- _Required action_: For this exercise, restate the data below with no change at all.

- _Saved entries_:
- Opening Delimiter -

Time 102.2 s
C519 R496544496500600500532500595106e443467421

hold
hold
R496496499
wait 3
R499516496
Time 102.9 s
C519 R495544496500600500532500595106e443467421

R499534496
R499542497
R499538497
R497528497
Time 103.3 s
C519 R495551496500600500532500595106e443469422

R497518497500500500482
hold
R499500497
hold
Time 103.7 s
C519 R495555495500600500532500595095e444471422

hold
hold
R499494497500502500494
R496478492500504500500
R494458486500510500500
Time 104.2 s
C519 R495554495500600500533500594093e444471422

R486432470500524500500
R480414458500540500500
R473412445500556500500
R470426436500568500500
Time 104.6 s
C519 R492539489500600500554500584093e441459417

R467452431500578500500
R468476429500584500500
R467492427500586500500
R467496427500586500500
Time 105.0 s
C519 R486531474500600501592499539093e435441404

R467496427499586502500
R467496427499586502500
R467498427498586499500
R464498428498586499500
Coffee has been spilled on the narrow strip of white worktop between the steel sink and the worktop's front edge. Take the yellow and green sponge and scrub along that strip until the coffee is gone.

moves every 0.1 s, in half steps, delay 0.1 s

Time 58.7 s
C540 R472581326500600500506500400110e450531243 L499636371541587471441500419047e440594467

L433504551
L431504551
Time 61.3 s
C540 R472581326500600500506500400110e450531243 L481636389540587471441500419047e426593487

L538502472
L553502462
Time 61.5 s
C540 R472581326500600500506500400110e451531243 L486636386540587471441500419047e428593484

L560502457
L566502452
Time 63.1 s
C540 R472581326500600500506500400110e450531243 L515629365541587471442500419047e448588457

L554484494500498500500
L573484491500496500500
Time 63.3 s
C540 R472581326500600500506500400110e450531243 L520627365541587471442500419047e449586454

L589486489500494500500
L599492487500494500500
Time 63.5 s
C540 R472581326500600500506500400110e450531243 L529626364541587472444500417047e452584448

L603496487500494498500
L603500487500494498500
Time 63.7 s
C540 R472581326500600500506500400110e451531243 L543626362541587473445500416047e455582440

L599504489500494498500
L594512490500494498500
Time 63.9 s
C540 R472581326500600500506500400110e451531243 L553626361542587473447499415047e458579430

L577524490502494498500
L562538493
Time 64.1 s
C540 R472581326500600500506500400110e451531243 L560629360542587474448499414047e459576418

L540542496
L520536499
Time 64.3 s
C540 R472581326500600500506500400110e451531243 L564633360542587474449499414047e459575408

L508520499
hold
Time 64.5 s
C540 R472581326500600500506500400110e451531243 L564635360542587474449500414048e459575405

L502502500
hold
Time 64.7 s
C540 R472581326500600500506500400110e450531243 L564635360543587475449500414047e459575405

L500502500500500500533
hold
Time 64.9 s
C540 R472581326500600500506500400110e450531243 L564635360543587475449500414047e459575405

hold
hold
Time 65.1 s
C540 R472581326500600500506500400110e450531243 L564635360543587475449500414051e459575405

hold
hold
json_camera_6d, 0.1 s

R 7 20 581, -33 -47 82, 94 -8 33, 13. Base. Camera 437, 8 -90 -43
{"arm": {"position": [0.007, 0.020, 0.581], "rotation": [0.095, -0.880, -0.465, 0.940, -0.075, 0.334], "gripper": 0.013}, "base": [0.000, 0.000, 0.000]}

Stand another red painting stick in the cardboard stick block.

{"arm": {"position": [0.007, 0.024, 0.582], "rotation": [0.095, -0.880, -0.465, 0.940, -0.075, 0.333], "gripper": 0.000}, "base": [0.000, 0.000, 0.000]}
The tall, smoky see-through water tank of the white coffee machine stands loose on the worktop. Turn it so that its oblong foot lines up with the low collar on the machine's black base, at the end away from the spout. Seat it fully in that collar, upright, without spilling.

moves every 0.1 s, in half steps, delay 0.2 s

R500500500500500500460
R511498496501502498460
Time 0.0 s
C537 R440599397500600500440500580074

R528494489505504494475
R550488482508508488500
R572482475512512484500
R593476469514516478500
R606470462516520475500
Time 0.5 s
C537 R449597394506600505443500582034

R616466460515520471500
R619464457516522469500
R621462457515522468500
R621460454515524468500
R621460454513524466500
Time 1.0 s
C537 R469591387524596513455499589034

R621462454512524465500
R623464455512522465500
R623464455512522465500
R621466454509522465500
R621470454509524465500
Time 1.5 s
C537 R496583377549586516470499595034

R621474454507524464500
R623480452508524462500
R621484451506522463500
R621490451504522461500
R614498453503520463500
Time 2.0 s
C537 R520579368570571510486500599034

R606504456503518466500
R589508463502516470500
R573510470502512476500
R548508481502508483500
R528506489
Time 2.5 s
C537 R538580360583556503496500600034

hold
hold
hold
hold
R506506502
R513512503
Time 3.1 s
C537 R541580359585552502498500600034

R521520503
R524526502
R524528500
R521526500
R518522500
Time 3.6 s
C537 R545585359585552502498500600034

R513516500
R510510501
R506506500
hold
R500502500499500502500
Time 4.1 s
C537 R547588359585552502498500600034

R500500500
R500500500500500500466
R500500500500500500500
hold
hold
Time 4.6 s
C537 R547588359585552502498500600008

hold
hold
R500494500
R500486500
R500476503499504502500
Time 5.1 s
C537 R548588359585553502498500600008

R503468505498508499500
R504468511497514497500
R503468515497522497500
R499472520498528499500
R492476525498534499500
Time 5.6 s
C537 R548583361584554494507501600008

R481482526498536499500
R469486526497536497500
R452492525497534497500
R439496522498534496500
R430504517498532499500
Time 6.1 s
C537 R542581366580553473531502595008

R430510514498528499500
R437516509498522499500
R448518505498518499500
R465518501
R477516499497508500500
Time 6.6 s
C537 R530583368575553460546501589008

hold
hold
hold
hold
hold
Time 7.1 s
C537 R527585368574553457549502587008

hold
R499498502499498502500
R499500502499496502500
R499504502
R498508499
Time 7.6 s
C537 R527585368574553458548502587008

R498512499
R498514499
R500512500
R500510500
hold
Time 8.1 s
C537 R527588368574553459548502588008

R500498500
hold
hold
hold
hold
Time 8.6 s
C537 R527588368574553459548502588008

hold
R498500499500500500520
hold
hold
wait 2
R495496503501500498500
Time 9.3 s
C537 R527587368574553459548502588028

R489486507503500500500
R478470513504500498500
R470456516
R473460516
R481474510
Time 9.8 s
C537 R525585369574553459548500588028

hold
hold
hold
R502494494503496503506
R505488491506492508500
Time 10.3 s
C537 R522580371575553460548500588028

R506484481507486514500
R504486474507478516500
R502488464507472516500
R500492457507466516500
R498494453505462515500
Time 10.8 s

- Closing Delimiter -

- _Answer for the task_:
Time 102.2 s
C519 R496544496500600500532500595106e443467421

hold
hold
R496496499
wait 3
R499516496
Time 102.9 s
C519 R495544496500600500532500595106e443467421

R499534496
R499542497
R499538497
R497528497
Time 103.3 s
C519 R495551496500600500532500595106e443469422

R497518497500500500482
hold
R499500497
hold
Time 103.7 s
C519 R495555495500600500532500595095e444471422

hold
hold
R499494497500502500494
R496478492500504500500
R494458486500510500500
Time 104.2 s
C519 R495554495500600500533500594093e444471422

R486432470500524500500
R480414458500540500500
R473412445500556500500
R470426436500568500500
Time 104.6 s
C519 R492539489500600500554500584093e441459417

R467452431500578500500
R468476429500584500500
R467492427500586500500
R467496427500586500500
Time 105.0 s
C519 R486531474500600501592499539093e435441404

R467496427499586502500
R467496427499586502500
R467498427498586499500
R464498428498586499500
Coffee has been spilled on the narrow strip of white worktop between the steel sink and the worktop's front edge. Take the yellow and green sponge and scrub along that strip until the coffee is gone.

moves every 0.1 s, in half steps, delay 0.1 s

Time 58.7 s
C540 R472581326500600500506500400110e450531243 L499636371541587471441500419047e440594467

L433504551
L431504551
Time 61.3 s
C540 R472581326500600500506500400110e450531243 L481636389540587471441500419047e426593487

L538502472
L553502462
Time 61.5 s
C540 R472581326500600500506500400110e451531243 L486636386540587471441500419047e428593484

L560502457
L566502452
Time 63.1 s
C540 R472581326500600500506500400110e450531243 L515629365541587471442500419047e448588457

L554484494500498500500
L573484491500496500500
Time 63.3 s
C540 R472581326500600500506500400110e450531243 L520627365541587471442500419047e449586454

L589486489500494500500
L599492487500494500500
Time 63.5 s
C540 R472581326500600500506500400110e450531243 L529626364541587472444500417047e452584448

L603496487500494498500
L603500487500494498500
Time 63.7 s
C540 R472581326500600500506500400110e451531243 L543626362541587473445500416047e455582440

L599504489500494498500
L594512490500494498500
Time 63.9 s
C540 R472581326500600500506500400110e451531243 L553626361542587473447499415047e458579430

L577524490502494498500
L562538493
Time 64.1 s
C540 R472581326500600500506500400110e451531243 L560629360542587474448499414047e459576418

L540542496
L520536499
Time 64.3 s
C540 R472581326500600500506500400110e451531243 L564633360542587474449499414047e459575408

L508520499
hold
Time 64.5 s
C540 R472581326500600500506500400110e451531243 L564635360542587474449500414048e459575405

L502502500
hold
Time 64.7 s
C540 R472581326500600500506500400110e450531243 L564635360543587475449500414047e459575405

L500502500500500500533
hold
Time 64.9 s
C540 R472581326500600500506500400110e450531243 L564635360543587475449500414047e459575405

hold
hold
Time 65.1 s
C540 R472581326500600500506500400110e450531243 L564635360543587475449500414051e459575405

hold
hold
json_camera_6d, 0.1 s

R 7 20 581, -33 -47 82, 94 -8 33, 13. Base. Camera 437, 8 -90 -43
{"arm": {"position": [0.007, 0.020, 0.581], "rotation": [0.095, -0.880, -0.465, 0.940, -0.075, 0.334], "gripper": 0.013}, "base": [0.000, 0.000, 0.000]}

Stand another red painting stick in the cardboard stick block.

{"arm": {"position": [0.007, 0.024, 0.582], "rotation": [0.095, -0.880, -0.465, 0.940, -0.075, 0.333], "gripper": 0.000}, "base": [0.000, 0.000, 0.000]}
The tall, smoky see-through water tank of the white coffee machine stands loose on the worktop. Turn it so that its oblong foot lines up with the low collar on the machine's black base, at the end away from the spout. Seat it fully in that collar, upright, without spilling.

moves every 0.1 s, in half steps, delay 0.2 s

R500500500500500500460
R511498496501502498460
Time 0.0 s
C537 R440599397500600500440500580074

R528494489505504494475
R550488482508508488500
R572482475512512484500
R593476469514516478500
R606470462516520475500
Time 0.5 s
C537 R449597394506600505443500582034

R616466460515520471500
R619464457516522469500
R621462457515522468500
R621460454515524468500
R621460454513524466500
Time 1.0 s
C537 R469591387524596513455499589034

R621462454512524465500
R623464455512522465500
R623464455512522465500
R621466454509522465500
R621470454509524465500
Time 1.5 s
C537 R496583377549586516470499595034

R621474454507524464500
R623480452508524462500
R621484451506522463500
R621490451504522461500
R614498453503520463500
Time 2.0 s
C537 R520579368570571510486500599034

R606504456503518466500
R589508463502516470500
R573510470502512476500
R548508481502508483500
R528506489
Time 2.5 s
C537 R538580360583556503496500600034

hold
hold
hold
hold
R506506502
R513512503
Time 3.1 s
C537 R541580359585552502498500600034

R521520503
R524526502
R524528500
R521526500
R518522500
Time 3.6 s
C537 R545585359585552502498500600034

R513516500
R510510501
R506506500
hold
R500502500499500502500
Time 4.1 s
C537 R547588359585552502498500600034

R500500500
R500500500500500500466
R500500500500500500500
hold
hold
Time 4.6 s
C537 R547588359585552502498500600008

hold
hold
R500494500
R500486500
R500476503499504502500
Time 5.1 s
C537 R548588359585553502498500600008

R503468505498508499500
R504468511497514497500
R503468515497522497500
R499472520498528499500
R492476525498534499500
Time 5.6 s
C537 R548583361584554494507501600008

R481482526498536499500
R469486526497536497500
R452492525497534497500
R439496522498534496500
R430504517498532499500
Time 6.1 s
C537 R542581366580553473531502595008

R430510514498528499500
R437516509498522499500
R448518505498518499500
R465518501
R477516499497508500500
Time 6.6 s
C537 R530583368575553460546501589008

hold
hold
hold
hold
hold
Time 7.1 s
C537 R527585368574553457549502587008

hold
R499498502499498502500
R499500502499496502500
R499504502
R498508499
Time 7.6 s
C537 R527585368574553458548502587008

R498512499
R498514499
R500512500
R500510500
hold
Time 8.1 s
C537 R527588368574553459548502588008

R500498500
hold
hold
hold
hold
Time 8.6 s
C537 R527588368574553459548502588008

hold
R498500499500500500520
hold
hold
wait 2
R495496503501500498500
Time 9.3 s
C537 R527587368574553459548502588028

R489486507503500500500
R478470513504500498500
R470456516
R473460516
R481474510
Time 9.8 s
C537 R525585369574553459548500588028

hold
hold
hold
R502494494503496503506
R505488491506492508500
Time 10.3 s
C537 R522580371575553460548500588028

R506484481507486514500
R504486474507478516500
R502488464507472516500
R500492457507466516500
R498494453505462515500
Time 10.8 s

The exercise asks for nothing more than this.